A field data layer — a way for frontline workers (meter readers, field technicians, community health workers, ward officers) to enter data in real time from wherever they are working, on devices they actually have, on connectivity that is intermittent but not absent.
A visibility layer — dashboards and alerts that surface the right information to the right decision-maker at the right time. Not reporting for the regulator, but operational intelligence for the manager who needs to know today that a particular zone has anomalously high consumption, or that a field officer hasn't submitted collections in three days.
An integration layer — connections to the financial systems, regulatory reporting requirements, and external data sources that the institution's environment demands.
None of this is novel. It is, essentially, a vertical ERP for a specific institutional context. What is novel is building it for African water utilities, parliamentary constituency offices, and financial cooperatives — with the understanding that these institutions matter, that their operational failures have real human consequences, and that they deserve the same quality of operational software that a logistics company or a retail bank takes for granted.
What Happens When the Layer Is Present
The institutions where I have seen operational data infrastructure deployed and sustained tell a consistent story.
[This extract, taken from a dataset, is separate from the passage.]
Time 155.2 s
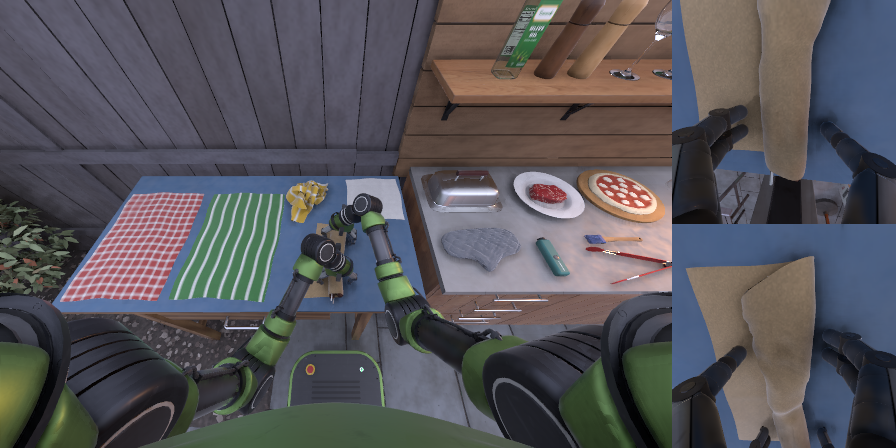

Within the first 90 days, they find things. They find billing discrepancies that have been running for years. They find field staff logging work that wasn't done. They find water that was always there, uncounted. Not because the institution was corrupt — though sometimes there is corruption — but because the absence of visibility had made certain kinds of drift invisible and therefore uncorrectable.
Beyond the first-order discoveries, something more important happens: the institution begins to develop an operational culture around data. Managers start their day by checking a dashboard instead of waiting for a report. Field supervisors are accountable in real time, not at the end of the month. Decisions that used to require a committee convened to review paper files can be made in the field by a technician with a tablet.
This is not a technology story. It is a story about what institutions become when they can see themselves clearly. The technology is just the instrument. The transformation is institutional — and it is the transformation that African public institutions, and the people who depend on them, urgently need.
The missing layer is not funding. It is not governance reform. It is not political will, in the first instance. It is a software layer that tells an institution what it is actually doing — and the decision, finally, to build it.